Cys-LTs’ Pro-phlogistic Lung Actions Are Regulated by Cys-Maresins

Abstract Background Cysteinyl leukotrienes (CysLTs) are potent pro-phlogistic mediators in asthma; however, inhibition of CysLT1 receptors is not a consistently effective treatment, suggesting additional regulatory mechanisms. Other cysteinyl-containing lipid mediators derived from docosahexaenoic acid (DHA), namely maresin conjugates of tissue regeneration (MCTRs), were recently discovered. Their production and actions in the lung are therefore of considerable interest. Objective To determine MCTR production, bioactions and mechanism in human lung and in experimental allergic airway inflammation. Methods Lipid mediator metabololipidomics profiling of lung was performed using liquid chromatography with tandem mass spectrometry. Donor-derived human precision cut lung slices (hPCLS) were exposed to leukotriene D4 (LTD4), MCTRs, or both, before determination of airway contraction. The actions of exogenous MCTRs on murine allergic host responses were determined in ovalbumin and house-dust-mite induced lung inflammation. Results Lipidomic profiling showed that the most abundant cysteinyl lipid mediators in healthy human lung were MCTRs whereas CysLTs were most prevalent in disease. MCTRs blocked LTD4-initiated airway contraction in hPCLS. In mouse allergic lung inflammation, MCTRs were present with temporally regulated production With ovalbumin-induced inflammation, MCTR1 was most potent for promoting resolution of eosinophils and MCTR3 potently decreased airway hyperreactivity to methacholine, bronchoalveolar lavage fluid albumin, and serum IgE levels.
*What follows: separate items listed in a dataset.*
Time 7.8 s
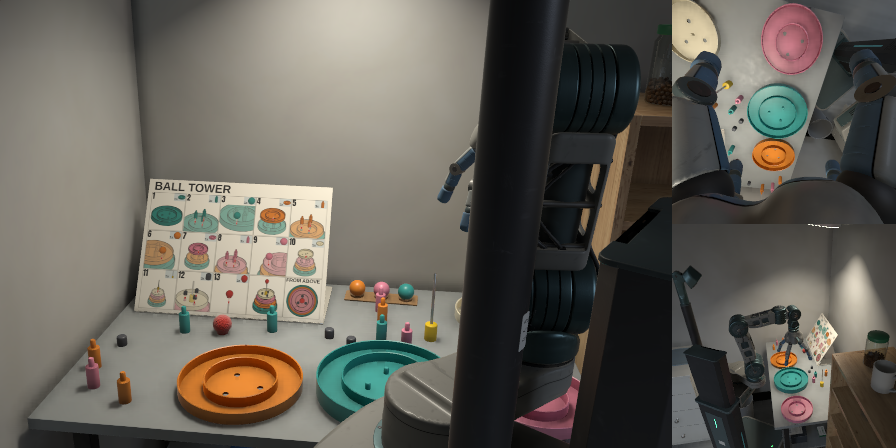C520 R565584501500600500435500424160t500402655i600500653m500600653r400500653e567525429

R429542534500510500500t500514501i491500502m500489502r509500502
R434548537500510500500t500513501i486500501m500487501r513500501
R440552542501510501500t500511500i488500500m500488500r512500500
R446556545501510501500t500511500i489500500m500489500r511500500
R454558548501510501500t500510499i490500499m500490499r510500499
MCTR1 and MCTR3 inhibited lung eosinophilia after house dust mite-induced inflammation. Conclusion These results identified lung MCTRs that when added exogenously blocked human LTD4-induced airway contraction and promoted the resolution of murine allergic airway responses. Together, these findings uncover pro-resolving mechanisms for lung responses that may be disrupted in disease.